Am I advocating that people should consider themselves obligated to censor their own expressions of their opinions for fear of eventual criticism? Certainly not. Am I acknowledging that anybody who doesn’t censor their own expressions of their opinions is running some non-zero risk of being harshly judged by a future society if those opinions turn out to be very unpopular? Absolutely.

If somebody expects to be able to get, or thinks that they’re entitled to, some kind of effective guarantee against negative repercussions in the future from opinions expressed in the past, they’re demanding admission to a fool’s paradise.

Or if you don’t want to get the kind of judgement that’s been talked about in this thread, just keep your trap shut when you have the urge to say stuff against historically disadvantaged groups (minorities and women).

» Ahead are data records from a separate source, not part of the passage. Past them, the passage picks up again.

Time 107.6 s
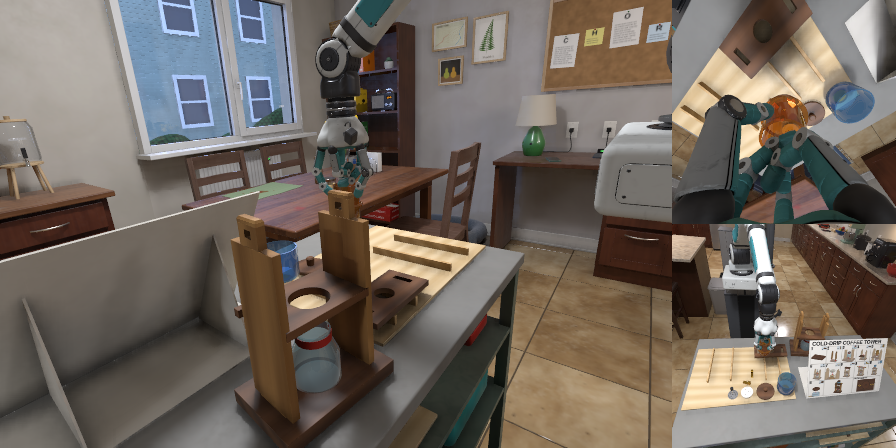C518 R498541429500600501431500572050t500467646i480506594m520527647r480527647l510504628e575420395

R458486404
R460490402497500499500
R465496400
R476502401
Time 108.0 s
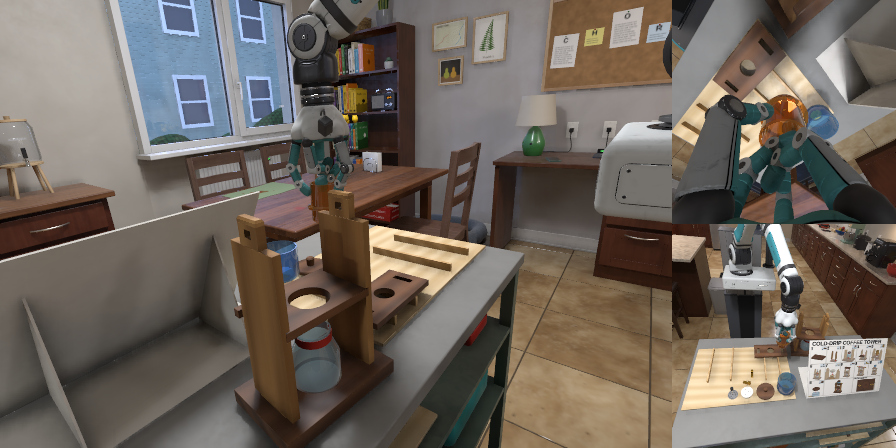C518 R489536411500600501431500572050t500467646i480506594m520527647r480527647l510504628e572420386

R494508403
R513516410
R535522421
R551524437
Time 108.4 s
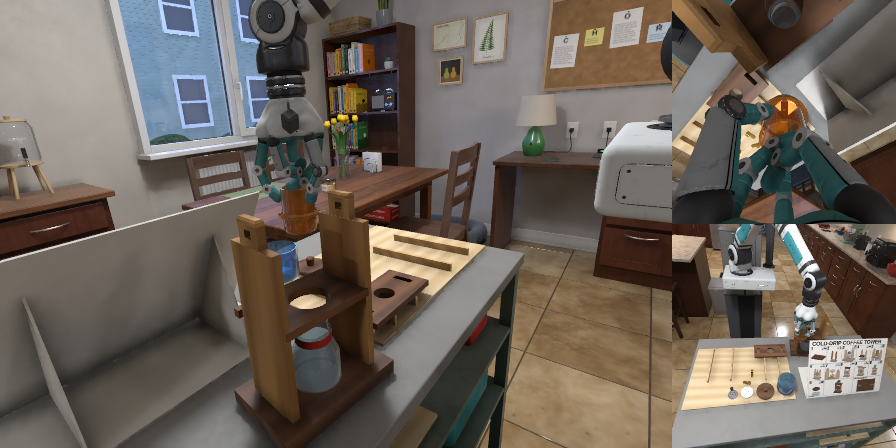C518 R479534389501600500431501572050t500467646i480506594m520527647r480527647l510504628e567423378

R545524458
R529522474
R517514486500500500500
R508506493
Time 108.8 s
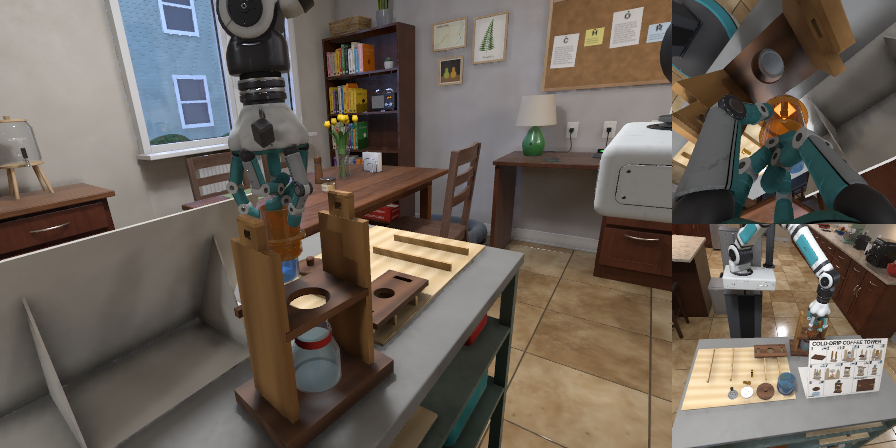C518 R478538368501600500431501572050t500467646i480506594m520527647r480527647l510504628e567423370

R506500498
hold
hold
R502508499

The OP’s example was a guy who argued that women don’t deserve equal rights three years after the first major-party female VP candidate ran. Had he avoided putting in all of the weird sexist stuff, he’d be fine. If you don’t make nasty statements about women, LGBT people, black people, brown people, disabled people, and so on, you’re pretty unlikely to get harsh judgement. And note that in the OP’s example, the terrible, terrible fate that the rich exec suffered is that he isn’t considered qualified for a specific job where the primary job is fighting the kind of discrimination he argued for, there’s no indication that he isn’t just going to work as a high level exec at some other company and make baskets of money there.

There are a lot of attempts to exaggerate how ‘canceled’ he was or how unreasonable it is to criticize someone for not embracing the idea that women are fully human in the far-off year of 1987, but it’s really not that complicated.

Also, it’s silly to imagine that Golightly wasn’t aware even in 1987 of the controversial nature of his position. His article explicitly says concerning some of his arguments: “Does that observation reflect a primitive, machismo attitude? Perhaps […]” And the publication that ran his article was dealing with the commentarial fallout for months afterwards.

Attempting to portray this 1987 article as the expression of an unremarkable consensus opinion that Golightly couldn’t possibly have predicted would end up reflecting poorly on him is either naive or disingenuous. Of course he had every right to express his opinion, but he was well aware even at the time that many people considered his opinion offensively sexist. If a company that’s been struggling with a disastrously sexist (and racist) long-term corporate culture decides that they don’t want to take on that additional baggage, I don’t think that makes Golightly a victim.

And indeed this is the key part. As the line from Hamilton says, you don’t control “who lives, who dies, who tells the story” – and it is not always obvious what “side” will end up looking better down the road. I think that many of us have invested too much of our self-worth on Not Being Wrong.

People keep saying that no one knows “what ‘side’ will end up looking better down the road”, yet all of the actual examples anyone has been able to come up with involve a person ‘punching down’ at a disadvantaged group in a time when it was obvious that the disadvantaged group was a demographic group of humans. They may have been in a social circle where treating that group badly was acceptable, or have hidden it behind religious beliefs, but that doesn’t change what they were doing. So the “not always obvious” actually looks 100% obvious to me, and it should be easy to disprove with counterexamples if it’s really something to look out for.